Precedent for Rejection of Appeals
For those wondering about the chances of Nowak, Smith and Jordan having their convictions over-turned, it might be good to look at recent precedent in this area.
In September 2020, two former Deutsche Bank precious metals traders, James Vorley and Cedric Chanu, were convicted by a US federal jury of spoofing and “fraudulent and manipulative trading practices involving publicly-traded precious metals futures contracts.” Vorley, as some may remember, had also while working for Deutsche Bank been a director of the London Gold Fixing Market Limited company and the London Silver Market Fixing Limited company.
In June 2021, Vorley was sentenced to 12 months and a day in prison, and Chanu was sentenced to 12 months and a day in prison. After taking an appeal of their convictions to the 7th U.S. Circuit Court of Appeals in Chicago in July 2022, which got rejected, Vorley and Chanu then took their appeal to the US Supreme Court in October 2022.
However, in January 2023, the US Supreme Court denied the appeals of Vorley and Chanu. According to Bloomberg, the Supreme Court literally ‘refused to review the convictions‘.
In August 2021, a federal jury convicted two former Bank of America Merrill Lynch precious metals traders, Edward Bases and John Pacillo, of price manipulation (specifically Bases guilty of “conspiracy to commit wire fraud affecting a financial institution and wire fraud affecting a financial institution” and Pacillo guilty of the same charges, in addition to commodities fraud).
In August 2022, Bases and Pacillo lost an appeal to overturn their convictions. In March 2023, both Bases and Pacillo were sentenced to 12 months and 1 day on each of the counts to be served concurrently.

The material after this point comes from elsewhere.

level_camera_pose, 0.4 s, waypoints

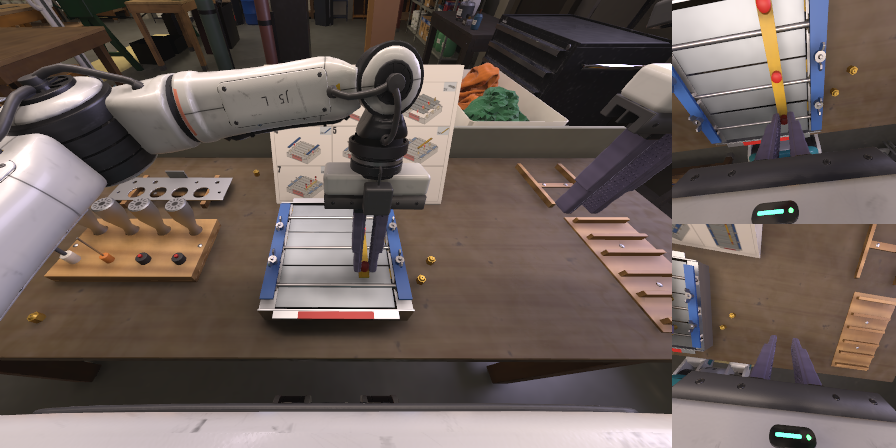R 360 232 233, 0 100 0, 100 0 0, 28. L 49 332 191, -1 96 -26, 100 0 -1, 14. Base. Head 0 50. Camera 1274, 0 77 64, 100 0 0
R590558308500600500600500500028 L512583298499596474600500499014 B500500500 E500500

While we will have to await the outcomes of the appeals of Nowak, Smith and Jordan, its appropriate to ask, have these ex JP Morgan traders no shame?
Back in 2020 when the Department of Justice forced JP Morgan to sign a Deferred Prosecution Agreement, the Assistant Director in Charge of the FBI’s New York Field Office said that:
“For nearly a decade, a significant number of JP Morgan traders and sales personnel openly disregarded U.S. laws that serve to protect against illegal activity in the marketplace.”
With these plans to appeal their convictions, it is now clear that these same JP Morgan traders have learned nothing and that they still have disregard for US laws. But not just disregard. It is more than that. It is pure contempt.